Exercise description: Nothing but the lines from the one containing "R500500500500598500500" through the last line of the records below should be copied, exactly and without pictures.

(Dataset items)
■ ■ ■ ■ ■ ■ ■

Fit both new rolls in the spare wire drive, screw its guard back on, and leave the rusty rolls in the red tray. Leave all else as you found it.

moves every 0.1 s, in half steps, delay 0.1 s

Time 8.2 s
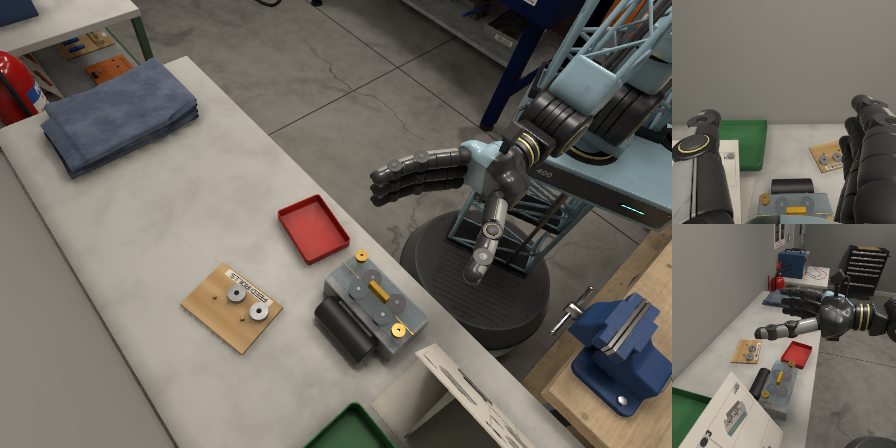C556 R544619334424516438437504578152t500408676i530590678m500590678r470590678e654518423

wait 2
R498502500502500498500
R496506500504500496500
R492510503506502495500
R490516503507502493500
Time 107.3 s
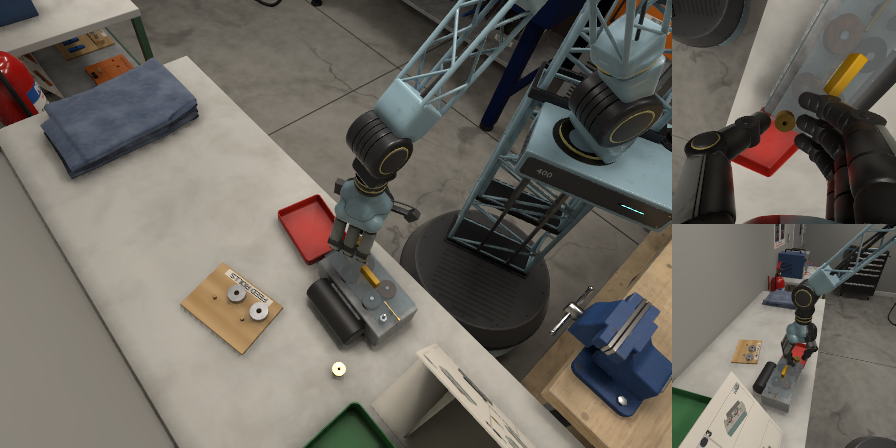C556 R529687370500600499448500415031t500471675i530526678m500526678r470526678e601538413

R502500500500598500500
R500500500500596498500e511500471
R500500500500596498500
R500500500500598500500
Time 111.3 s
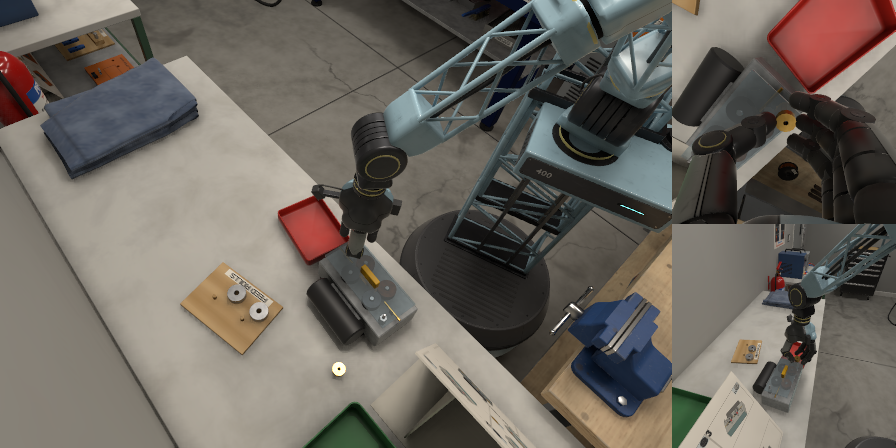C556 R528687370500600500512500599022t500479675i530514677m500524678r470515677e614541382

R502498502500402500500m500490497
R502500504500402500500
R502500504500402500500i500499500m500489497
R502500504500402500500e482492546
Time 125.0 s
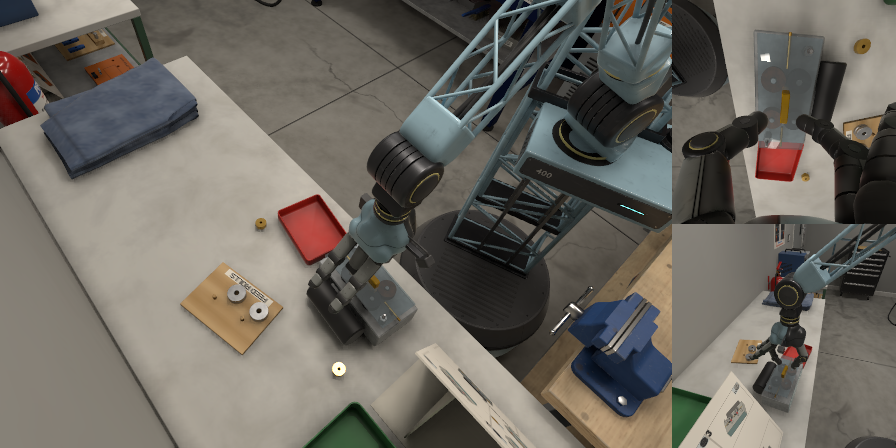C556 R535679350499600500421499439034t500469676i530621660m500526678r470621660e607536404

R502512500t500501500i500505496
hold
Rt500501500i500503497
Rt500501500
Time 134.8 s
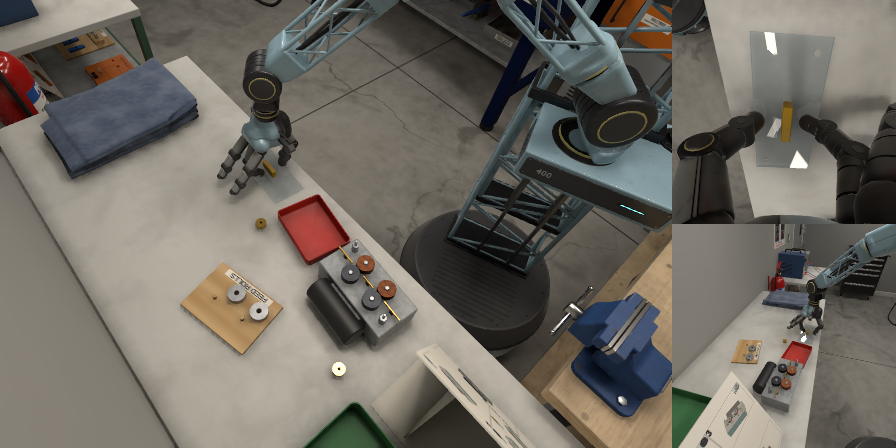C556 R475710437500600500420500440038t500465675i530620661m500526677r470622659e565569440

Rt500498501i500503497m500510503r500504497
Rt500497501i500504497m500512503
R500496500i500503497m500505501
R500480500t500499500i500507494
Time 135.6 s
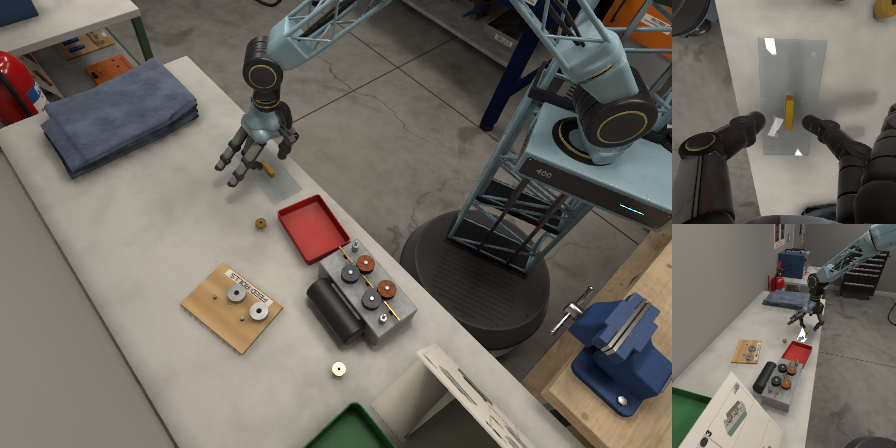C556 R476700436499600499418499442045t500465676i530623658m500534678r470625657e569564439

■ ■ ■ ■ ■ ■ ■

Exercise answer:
R500500500500598500500
Time 111.3 s
C556 R528687370500600500512500599022t500479675i530514677m500524678r470515677e614541382

R502498502500402500500m500490497
R502500504500402500500
R502500504500402500500i500499500m500489497
R502500504500402500500e482492546
Time 125.0 s
C556 R535679350499600500421499439034t500469676i530621660m500526678r470621660e607536404

R502512500t500501500i500505496
hold
Rt500501500i500503497
Rt500501500
Time 134.8 s
C556 R475710437500600500420500440038t500465675i530620661m500526677r470622659e565569440

Rt500498501i500503497m500510503r500504497
Rt500497501i500504497m500512503
R500496500i500503497m500505501
R500480500t500499500i500507494
Time 135.6 s
C556 R476700436499600499418499442045t500465676i530623658m500534678r470625657e569564439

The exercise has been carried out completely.